Nuove prospettive di trattamento per il mieloma multiplo

mieloma multiploIl mieloma multiplo è un tumore delle plasmacellule presenti nel sangue che, nelle fasi più avanzate, si manifesta con immunodeficienza, suscettibilità alle infezioni e fragilità ossea.

Nel corso degli ultimi anni sono stati fatti notevoli progressi nel trattamento di questa patologia.

Tuttavia, nonostante i recenti miglioramenti nella prognosi della malattia, si presentano costantemente recidive e pertanto sono necessari nuovi approcci terapeutici per distruggere le cellule tumorali resistenti.

Una review appena pubblicata su Frontiers in Immunology da Marcin Jasiński et al. fa una panoramica dei nuovi trattamenti del mieloma multiplo attualmente in fase di sperimentazione.
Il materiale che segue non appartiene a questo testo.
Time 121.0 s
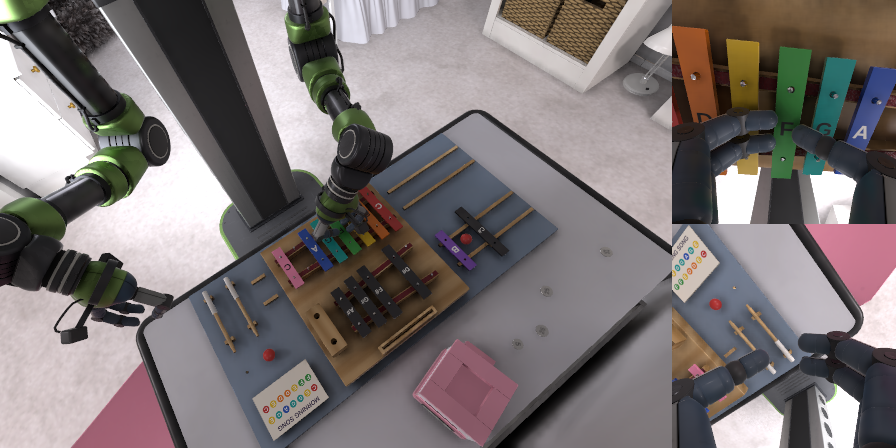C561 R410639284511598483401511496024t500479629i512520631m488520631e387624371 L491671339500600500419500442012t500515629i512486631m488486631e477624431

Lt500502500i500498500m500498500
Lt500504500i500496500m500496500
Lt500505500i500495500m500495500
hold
Grandi speranze sono riposte nell’uso dell’immunoterapia contro il mieloma multiplo refrattario/recidivante resistente ai farmaci.
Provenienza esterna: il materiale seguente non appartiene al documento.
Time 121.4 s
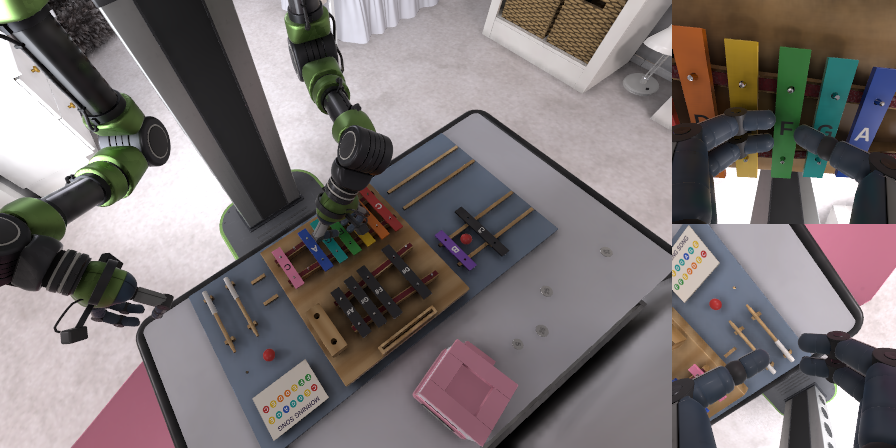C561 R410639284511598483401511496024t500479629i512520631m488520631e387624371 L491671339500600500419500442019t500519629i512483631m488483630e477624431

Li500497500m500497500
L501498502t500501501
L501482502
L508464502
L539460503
In questo contesto, l’approccio più promettente sembra essere la terapia con cellule CAR-T, ovvero cellule T geneticamente modificate per produrre un recettore delle cellule T artificiale da utilizzare nell’immunoterapia, uno strumento che ha già dimostrato grande efficacia nel trattamento di altri tumori, come la leucemia linfatica cronica.

L’attenzione è concentrata su cellule CAR-T che esprimono recettori verso l’antigene di maturazione delle cellule B (BCMA), un antigene di superficie altamente espresso sulle cellule tumorali. Tuttavia, anche la terapia con cellule CAR-T presenta dei limiti, sia nell’efficacia di trattamento a lungo termine che per la possibile insorgenza di effetti collaterali gravi, come la sindrome da rilascio di citochine o effetti neurotossici. Sono pertanto necessari studi specifici su metodi per bloccare i meccanismi di elusione o “escape” tumorale.